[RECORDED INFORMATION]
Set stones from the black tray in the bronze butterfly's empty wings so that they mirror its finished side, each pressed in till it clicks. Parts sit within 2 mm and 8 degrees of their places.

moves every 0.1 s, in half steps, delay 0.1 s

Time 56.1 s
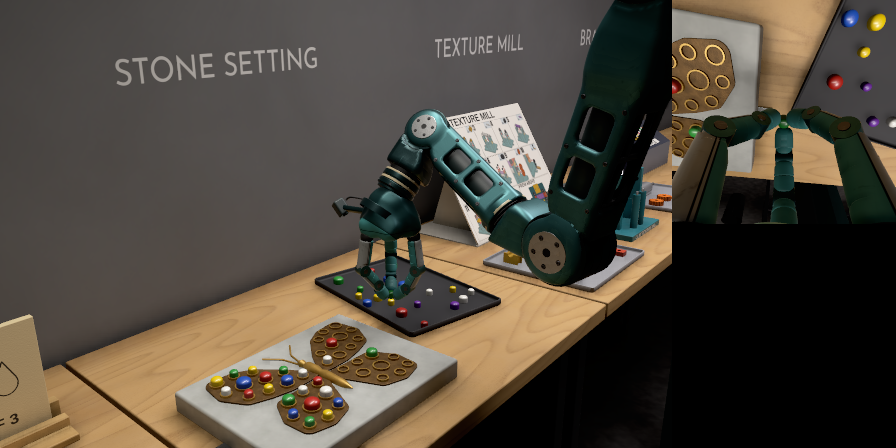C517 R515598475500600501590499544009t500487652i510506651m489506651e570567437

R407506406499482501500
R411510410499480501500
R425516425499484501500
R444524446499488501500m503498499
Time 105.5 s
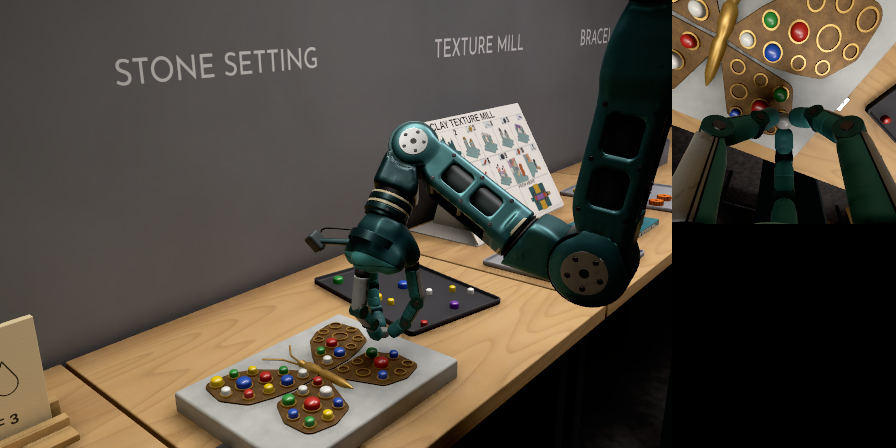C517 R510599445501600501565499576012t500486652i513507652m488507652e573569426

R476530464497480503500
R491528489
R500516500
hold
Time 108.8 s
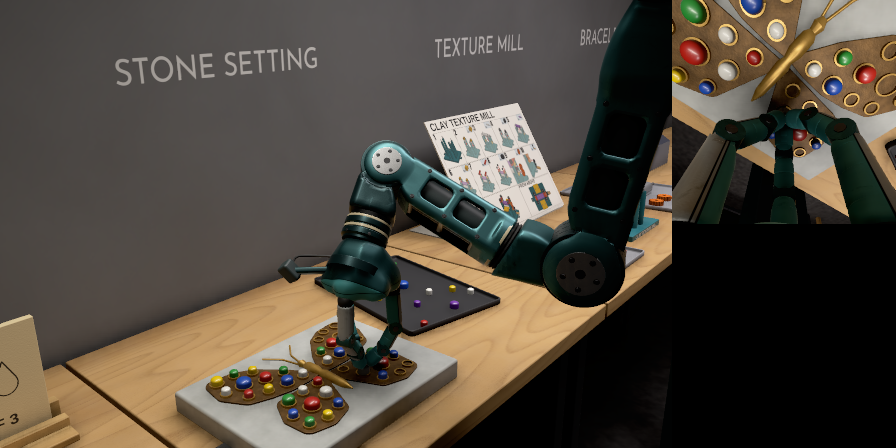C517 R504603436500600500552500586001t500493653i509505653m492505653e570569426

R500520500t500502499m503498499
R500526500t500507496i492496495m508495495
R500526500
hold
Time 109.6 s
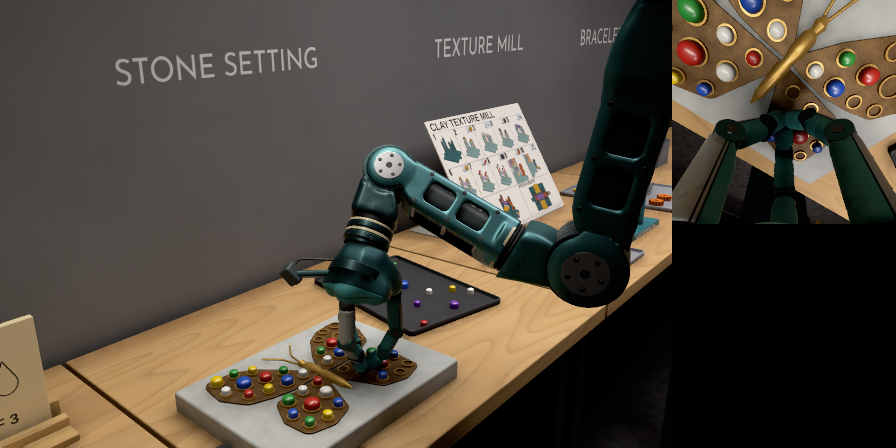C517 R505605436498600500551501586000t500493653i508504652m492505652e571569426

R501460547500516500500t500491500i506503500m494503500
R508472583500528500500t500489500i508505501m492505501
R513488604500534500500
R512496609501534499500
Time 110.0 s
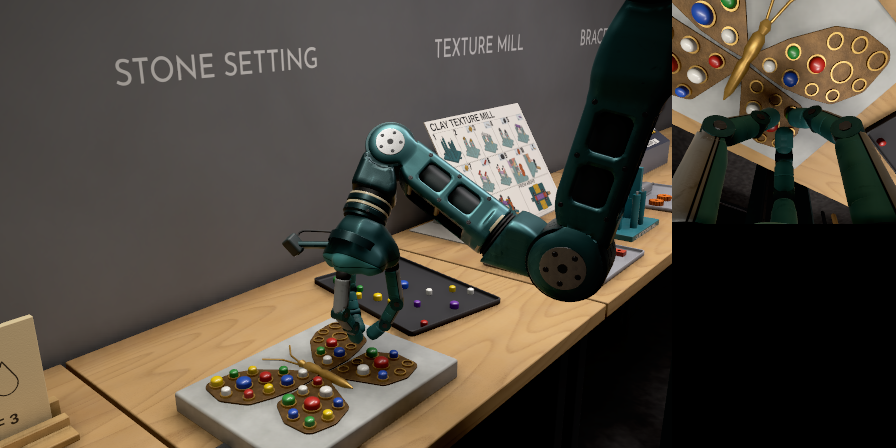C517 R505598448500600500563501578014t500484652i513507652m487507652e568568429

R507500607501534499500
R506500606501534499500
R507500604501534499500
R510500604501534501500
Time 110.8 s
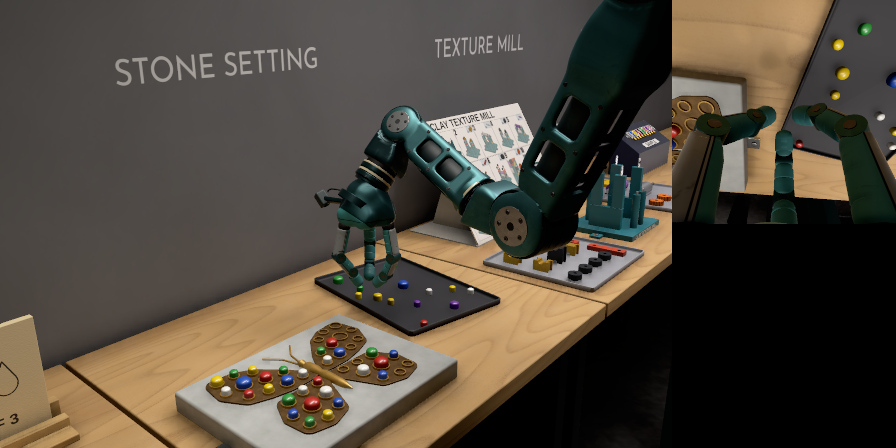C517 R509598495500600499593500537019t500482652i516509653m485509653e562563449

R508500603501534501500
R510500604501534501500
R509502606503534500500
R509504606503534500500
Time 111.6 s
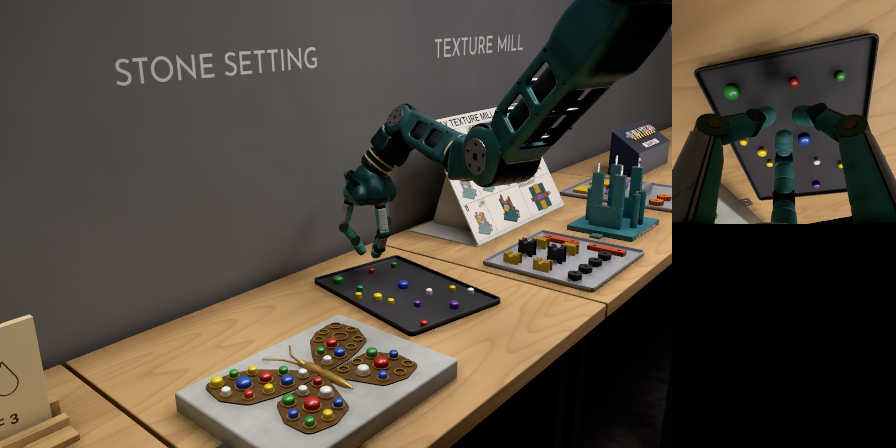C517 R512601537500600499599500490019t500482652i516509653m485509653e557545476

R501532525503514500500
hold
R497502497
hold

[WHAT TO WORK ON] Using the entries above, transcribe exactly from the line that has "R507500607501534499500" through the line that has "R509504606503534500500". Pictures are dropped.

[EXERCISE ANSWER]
R507500607501534499500
R506500606501534499500
R507500604501534499500
R510500604501534501500
Time 110.8 s
C517 R509598495500600499593500537019t500482652i516509653m485509653e562563449

R508500603501534501500
R510500604501534501500
R509502606503534500500
R509504606503534500500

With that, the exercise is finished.